Reduced IO bandwidth

Hadoop clusters rely on massively parallel IO capacity to support thousands of concurrent tasks. Given a datanode of size 96TB, let us consider two disk sizes – 8TB and 16TB. A datanode with 8TB disk would have 12 such disks whereas one with 16TB disk would have 6. We can assume an average read/write throughput of 100MB/sec and spindle speed of 7200 RPM for every disk. The table below summarizes bandwidth and IOPS for each configuration.

8TB ⋅ 12 = 96TB 16TB ⋅ 6 = 96TB
Read/Write Throughput 1200 MB/sec 600 MB/sec
Random IOPS 2880 1440

Detecting bit-rot takes longer

Each datanode runs a volume scanner per volume which scans the blocks for bit-rot. The default scan period is 3 weeks, so a replica lost to bit-rot is detected within 3 weeks. Since volume scanner competes with applications for disk resources, it is important to limit its disk bandwidth. The config dfs.block.scanner.volume.bytes.per.second defines the number of bytes volume scanner can scan per second and it defaults to 1MB/sec. Given configured bandwidth of 5MB/sec.

Time taken to scan 12TB = 12TB/5MBps ~ 28 days.

Increasing disk sizes further will increase the time taken to detect bit-rot. 

Heavyweight Block Reports

A larger volume size implies a large number of blocks in the volume block report. This has an effect on the cluster performance as it increases block report generation time in datanode, RPC payload and the block report processing time in namenode.

Below is a chart representing generation, network round trip time and processing time for block report sent by a datanode. The datanode has only one volume and the statistics are collected by increasing the number of blocks for the volume. All these metrics increase with an increase in the number of blocks in the disk.
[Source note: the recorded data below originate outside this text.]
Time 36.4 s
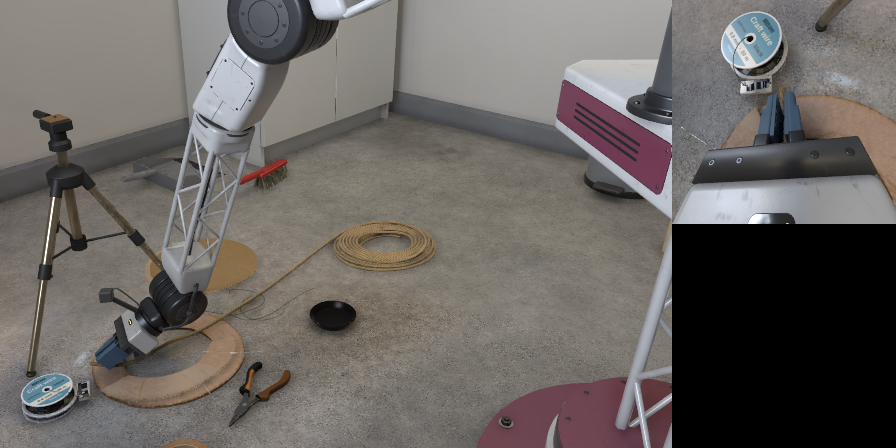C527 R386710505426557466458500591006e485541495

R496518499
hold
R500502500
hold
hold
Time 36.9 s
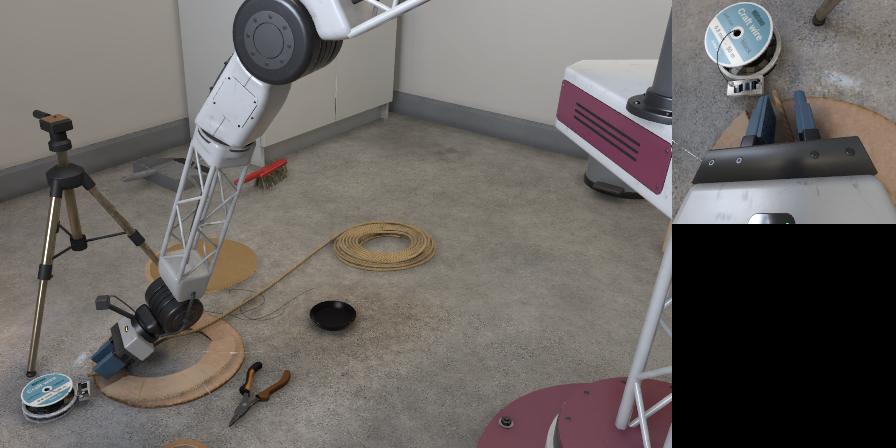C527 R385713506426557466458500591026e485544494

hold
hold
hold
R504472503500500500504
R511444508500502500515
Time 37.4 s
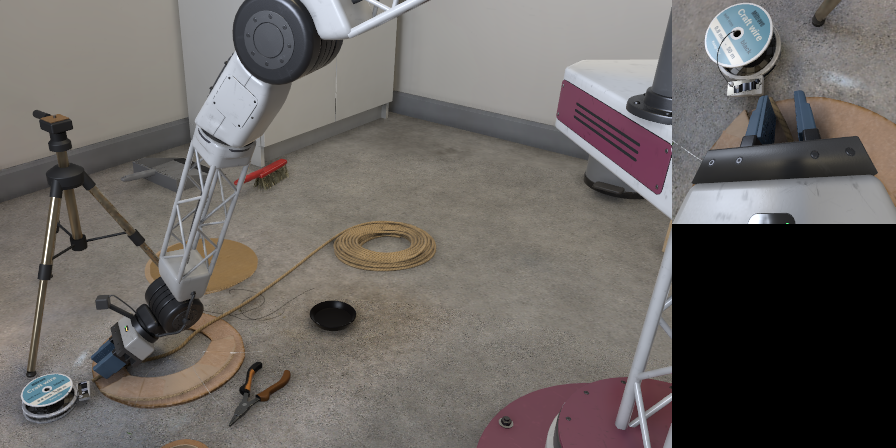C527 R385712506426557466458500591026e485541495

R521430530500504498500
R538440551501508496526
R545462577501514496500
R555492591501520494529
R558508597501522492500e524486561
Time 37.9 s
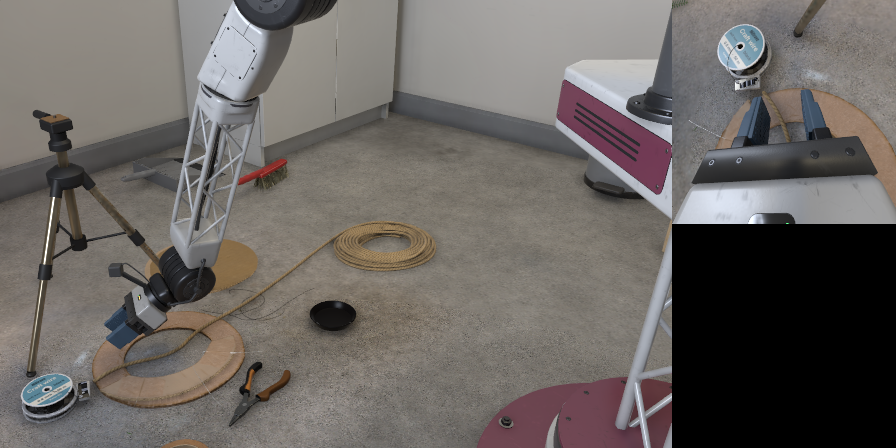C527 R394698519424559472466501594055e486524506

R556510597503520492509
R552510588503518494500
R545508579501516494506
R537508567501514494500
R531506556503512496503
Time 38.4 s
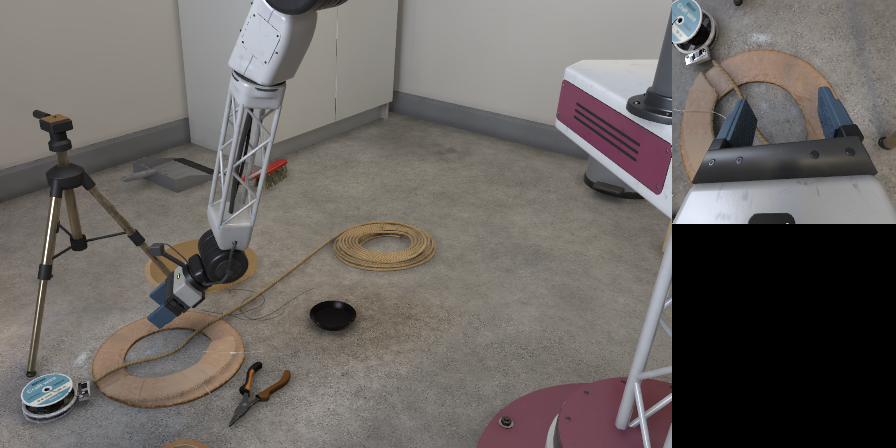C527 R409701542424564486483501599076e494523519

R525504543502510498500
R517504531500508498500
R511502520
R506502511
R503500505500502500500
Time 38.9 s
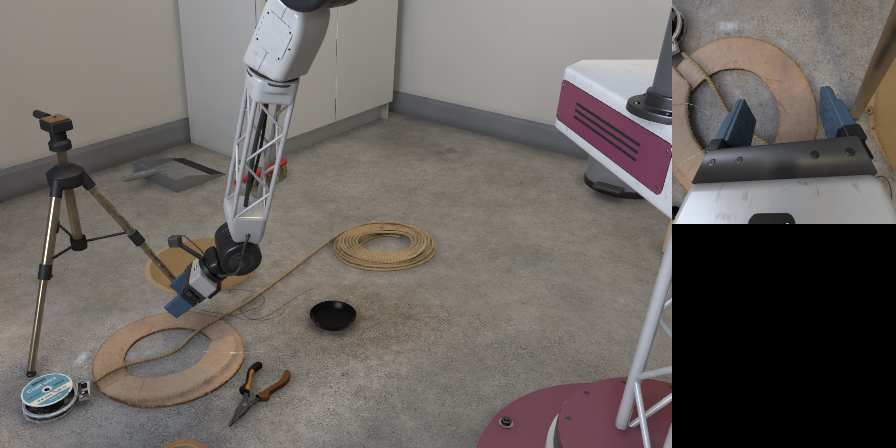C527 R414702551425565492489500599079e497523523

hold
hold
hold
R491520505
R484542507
Impact of Dense Storage Nodes

Failure Recovery takes more time

Whenever a storage node fails, the blocks that were stored on the node must be replicated to other nodes in the cluster to restore data redundancy. The recovery time is linear in the size of datanode and inverse in the number of nodes in the cluster. Considering all other factors as constant recovery time can be calculated using the below formula.
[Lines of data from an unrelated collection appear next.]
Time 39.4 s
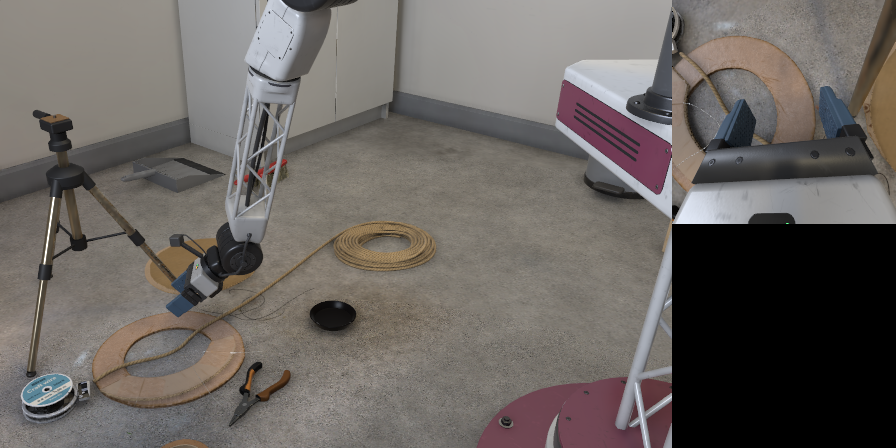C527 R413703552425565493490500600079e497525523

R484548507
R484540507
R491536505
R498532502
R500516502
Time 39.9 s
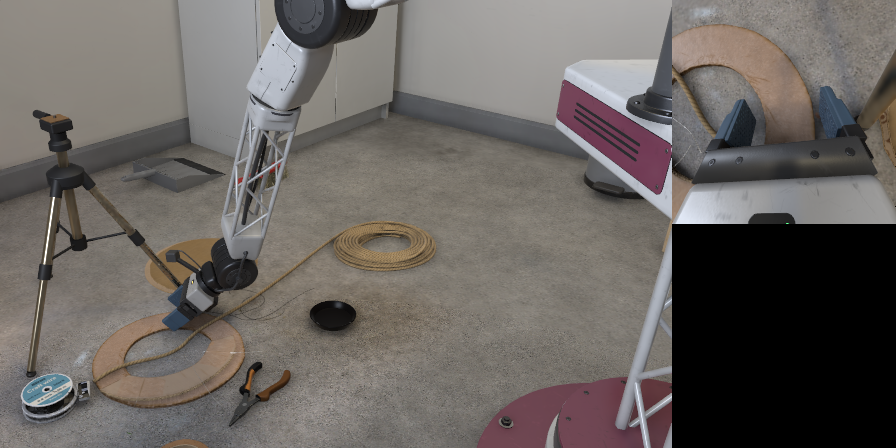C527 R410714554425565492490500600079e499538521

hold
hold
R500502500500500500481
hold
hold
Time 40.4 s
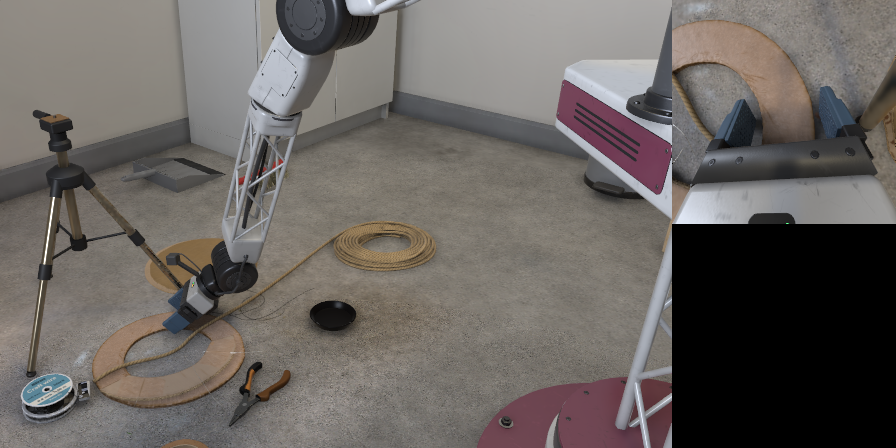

Recovery time = (c ⋅ s) / n

Where c is a constant, s is the used capacity of each node and n is the number of storage nodes in the cluster.
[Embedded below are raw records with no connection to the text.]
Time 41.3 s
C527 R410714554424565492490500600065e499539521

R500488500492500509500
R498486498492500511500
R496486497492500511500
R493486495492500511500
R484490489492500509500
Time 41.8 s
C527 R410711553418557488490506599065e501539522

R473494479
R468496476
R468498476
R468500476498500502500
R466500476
For a given cluster capacity, if node capacity is doubled then recovery time increases by 4x. Assuming a balanced cluster the usage of every node doubles if the number of nodes is halved.

Recovery time = (c ⋅ 2s) / (n/2) = (4 ⋅ c ⋅ s)/n

Variables s and n hold a similar significance in other storage solutions as well. Therefore dense datanodes would have a similar impact on the recovery time in any cluster.

See this Community Article for more information.

Impact on Datanode Decommissioning

During the planned decommissioning of a node, all its blocks are re-replicated to other nodes. The effect of dense nodes on the decommission time of a datanode is similar to its effect on recovery time for a failed datanode. Therefore for a given cluster capacity, if the capacity of the datanode is doubled then decommission time increases by 4x.

HDFS-14854 implements several improvements that will improve the performance of node decommissioning. These improvements will be available in a future release of CDP.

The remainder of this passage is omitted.